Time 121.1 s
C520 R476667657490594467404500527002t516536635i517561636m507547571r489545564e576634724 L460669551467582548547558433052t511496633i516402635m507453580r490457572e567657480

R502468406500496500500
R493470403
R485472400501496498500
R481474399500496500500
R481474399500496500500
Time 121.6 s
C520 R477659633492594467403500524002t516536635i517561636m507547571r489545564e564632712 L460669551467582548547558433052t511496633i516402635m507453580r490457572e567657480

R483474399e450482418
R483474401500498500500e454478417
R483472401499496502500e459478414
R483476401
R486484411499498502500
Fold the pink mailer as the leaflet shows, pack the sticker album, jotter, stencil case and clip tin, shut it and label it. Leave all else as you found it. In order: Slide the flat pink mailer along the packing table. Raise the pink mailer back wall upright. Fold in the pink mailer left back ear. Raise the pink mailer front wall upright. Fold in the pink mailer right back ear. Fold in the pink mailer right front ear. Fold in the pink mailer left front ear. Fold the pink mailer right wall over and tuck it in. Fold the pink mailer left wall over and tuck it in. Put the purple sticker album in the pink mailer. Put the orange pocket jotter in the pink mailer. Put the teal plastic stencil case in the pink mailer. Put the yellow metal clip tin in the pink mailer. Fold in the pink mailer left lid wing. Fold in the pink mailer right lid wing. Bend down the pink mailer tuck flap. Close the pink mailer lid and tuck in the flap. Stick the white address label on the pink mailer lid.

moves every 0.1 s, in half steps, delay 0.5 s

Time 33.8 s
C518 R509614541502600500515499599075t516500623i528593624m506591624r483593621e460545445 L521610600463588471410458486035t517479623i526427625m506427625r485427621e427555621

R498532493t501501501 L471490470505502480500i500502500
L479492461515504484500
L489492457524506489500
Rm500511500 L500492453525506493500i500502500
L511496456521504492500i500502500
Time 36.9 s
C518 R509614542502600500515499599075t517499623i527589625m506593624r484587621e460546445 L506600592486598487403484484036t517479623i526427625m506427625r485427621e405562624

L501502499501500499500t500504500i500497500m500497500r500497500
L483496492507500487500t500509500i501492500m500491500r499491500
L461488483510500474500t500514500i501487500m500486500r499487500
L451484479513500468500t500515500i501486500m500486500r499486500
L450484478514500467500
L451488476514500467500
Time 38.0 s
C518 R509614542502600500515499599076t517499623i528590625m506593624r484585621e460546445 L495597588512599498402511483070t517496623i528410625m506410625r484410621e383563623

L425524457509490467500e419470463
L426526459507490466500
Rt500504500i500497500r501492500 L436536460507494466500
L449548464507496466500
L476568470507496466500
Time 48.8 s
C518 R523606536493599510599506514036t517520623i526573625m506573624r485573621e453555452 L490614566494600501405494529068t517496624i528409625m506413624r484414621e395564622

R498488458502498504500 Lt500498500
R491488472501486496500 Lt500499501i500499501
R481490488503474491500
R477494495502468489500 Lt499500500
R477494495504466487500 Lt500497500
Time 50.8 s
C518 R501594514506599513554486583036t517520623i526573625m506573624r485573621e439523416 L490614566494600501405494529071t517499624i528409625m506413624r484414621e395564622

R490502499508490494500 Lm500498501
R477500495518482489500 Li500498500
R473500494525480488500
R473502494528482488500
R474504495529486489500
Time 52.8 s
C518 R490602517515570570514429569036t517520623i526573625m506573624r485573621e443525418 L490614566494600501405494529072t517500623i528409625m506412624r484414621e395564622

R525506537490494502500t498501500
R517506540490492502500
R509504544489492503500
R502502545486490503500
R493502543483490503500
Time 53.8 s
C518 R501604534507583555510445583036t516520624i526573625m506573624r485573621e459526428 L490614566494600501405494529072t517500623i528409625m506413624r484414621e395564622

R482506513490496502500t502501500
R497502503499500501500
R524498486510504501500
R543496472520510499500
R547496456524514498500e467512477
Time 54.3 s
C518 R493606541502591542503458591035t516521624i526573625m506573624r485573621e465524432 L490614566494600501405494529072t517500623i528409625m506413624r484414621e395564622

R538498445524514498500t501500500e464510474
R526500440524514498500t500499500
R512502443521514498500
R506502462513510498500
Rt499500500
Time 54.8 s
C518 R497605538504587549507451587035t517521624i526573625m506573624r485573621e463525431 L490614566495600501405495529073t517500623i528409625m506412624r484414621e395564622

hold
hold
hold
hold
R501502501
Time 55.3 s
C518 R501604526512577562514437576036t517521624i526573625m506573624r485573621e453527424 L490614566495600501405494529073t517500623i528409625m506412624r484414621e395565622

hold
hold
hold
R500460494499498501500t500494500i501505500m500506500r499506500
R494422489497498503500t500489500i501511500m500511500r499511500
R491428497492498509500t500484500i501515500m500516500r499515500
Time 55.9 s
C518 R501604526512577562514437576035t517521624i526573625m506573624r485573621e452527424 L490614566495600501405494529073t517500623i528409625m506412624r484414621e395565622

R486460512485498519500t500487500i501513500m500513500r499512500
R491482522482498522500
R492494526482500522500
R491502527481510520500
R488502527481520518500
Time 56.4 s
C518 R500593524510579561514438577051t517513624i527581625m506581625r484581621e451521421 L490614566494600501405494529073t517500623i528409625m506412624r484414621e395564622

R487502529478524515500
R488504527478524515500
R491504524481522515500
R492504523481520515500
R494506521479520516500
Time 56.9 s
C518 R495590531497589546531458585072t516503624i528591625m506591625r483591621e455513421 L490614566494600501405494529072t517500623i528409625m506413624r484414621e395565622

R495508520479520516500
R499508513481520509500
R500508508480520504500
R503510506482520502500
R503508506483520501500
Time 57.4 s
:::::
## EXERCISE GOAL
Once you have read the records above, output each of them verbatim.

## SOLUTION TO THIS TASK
Time 121.1 s
C520 R476667657490594467404500527002t516536635i517561636m507547571r489545564e576634724 L460669551467582548547558433052t511496633i516402635m507453580r490457572e567657480

R502468406500496500500
R493470403
R485472400501496498500
R481474399500496500500
R481474399500496500500
Time 121.6 s
C520 R477659633492594467403500524002t516536635i517561636m507547571r489545564e564632712 L460669551467582548547558433052t511496633i516402635m507453580r490457572e567657480

R483474399e450482418
R483474401500498500500e454478417
R483472401499496502500e459478414
R483476401
R486484411499498502500
Fold the pink mailer as the leaflet shows, pack the sticker album, jotter, stencil case and clip tin, shut it and label it. Leave all else as you found it. In order: Slide the flat pink mailer along the packing table. Raise the pink mailer back wall upright. Fold in the pink mailer left back ear. Raise the pink mailer front wall upright. Fold in the pink mailer right back ear. Fold in the pink mailer right front ear. Fold in the pink mailer left front ear. Fold the pink mailer right wall over and tuck it in. Fold the pink mailer left wall over and tuck it in. Put the purple sticker album in the pink mailer. Put the orange pocket jotter in the pink mailer. Put the teal plastic stencil case in the pink mailer. Put the yellow metal clip tin in the pink mailer. Fold in the pink mailer left lid wing. Fold in the pink mailer right lid wing. Bend down the pink mailer tuck flap. Close the pink mailer lid and tuck in the flap. Stick the white address label on the pink mailer lid.

moves every 0.1 s, in half steps, delay 0.5 s

Time 33.8 s
C518 R509614541502600500515499599075t516500623i528593624m506591624r483593621e460545445 L521610600463588471410458486035t517479623i526427625m506427625r485427621e427555621

R498532493t501501501 L471490470505502480500i500502500
L479492461515504484500
L489492457524506489500
Rm500511500 L500492453525506493500i500502500
L511496456521504492500i500502500
Time 36.9 s
C518 R509614542502600500515499599075t517499623i527589625m506593624r484587621e460546445 L506600592486598487403484484036t517479623i526427625m506427625r485427621e405562624

L501502499501500499500t500504500i500497500m500497500r500497500
L483496492507500487500t500509500i501492500m500491500r499491500
L461488483510500474500t500514500i501487500m500486500r499487500
L451484479513500468500t500515500i501486500m500486500r499486500
L450484478514500467500
L451488476514500467500
Time 38.0 s
C518 R509614542502600500515499599076t517499623i528590625m506593624r484585621e460546445 L495597588512599498402511483070t517496623i528410625m506410625r484410621e383563623

L425524457509490467500e419470463
L426526459507490466500
Rt500504500i500497500r501492500 L436536460507494466500
L449548464507496466500
L476568470507496466500
Time 48.8 s
C518 R523606536493599510599506514036t517520623i526573625m506573624r485573621e453555452 L490614566494600501405494529068t517496624i528409625m506413624r484414621e395564622

R498488458502498504500 Lt500498500
R491488472501486496500 Lt500499501i500499501
R481490488503474491500
R477494495502468489500 Lt499500500
R477494495504466487500 Lt500497500
Time 50.8 s
C518 R501594514506599513554486583036t517520623i526573625m506573624r485573621e439523416 L490614566494600501405494529071t517499624i528409625m506413624r484414621e395564622

R490502499508490494500 Lm500498501
R477500495518482489500 Li500498500
R473500494525480488500
R473502494528482488500
R474504495529486489500
Time 52.8 s
C518 R490602517515570570514429569036t517520623i526573625m506573624r485573621e443525418 L490614566494600501405494529072t517500623i528409625m506412624r484414621e395564622

R525506537490494502500t498501500
R517506540490492502500
R509504544489492503500
R502502545486490503500
R493502543483490503500
Time 53.8 s
C518 R501604534507583555510445583036t516520624i526573625m506573624r485573621e459526428 L490614566494600501405494529072t517500623i528409625m506413624r484414621e395564622

R482506513490496502500t502501500
R497502503499500501500
R524498486510504501500
R543496472520510499500
R547496456524514498500e467512477
Time 54.3 s
C518 R493606541502591542503458591035t516521624i526573625m506573624r485573621e465524432 L490614566494600501405494529072t517500623i528409625m506413624r484414621e395564622

R538498445524514498500t501500500e464510474
R526500440524514498500t500499500
R512502443521514498500
R506502462513510498500
Rt499500500
Time 54.8 s
C518 R497605538504587549507451587035t517521624i526573625m506573624r485573621e463525431 L490614566495600501405495529073t517500623i528409625m506412624r484414621e395564622

hold
hold
hold
hold
R501502501
Time 55.3 s
C518 R501604526512577562514437576036t517521624i526573625m506573624r485573621e453527424 L490614566495600501405494529073t517500623i528409625m506412624r484414621e395565622

hold
hold
hold
R500460494499498501500t500494500i501505500m500506500r499506500
R494422489497498503500t500489500i501511500m500511500r499511500
R491428497492498509500t500484500i501515500m500516500r499515500
Time 55.9 s
C518 R501604526512577562514437576035t517521624i526573625m506573624r485573621e452527424 L490614566495600501405494529073t517500623i528409625m506412624r484414621e395565622

R486460512485498519500t500487500i501513500m500513500r499512500
R491482522482498522500
R492494526482500522500
R491502527481510520500
R488502527481520518500
Time 56.4 s
C518 R500593524510579561514438577051t517513624i527581625m506581625r484581621e451521421 L490614566494600501405494529073t517500623i528409625m506412624r484414621e395564622

R487502529478524515500
R488504527478524515500
R491504524481522515500
R492504523481520515500
R494506521479520516500
Time 56.9 s
C518 R495590531497589546531458585072t516503624i528591625m506591625r483591621e455513421 L490614566494600501405494529072t517500623i528409625m506413624r484414621e395565622

R495508520479520516500
R499508513481520509500
R500508508480520504500
R503510506482520502500
R503508506483520501500
Time 57.4 s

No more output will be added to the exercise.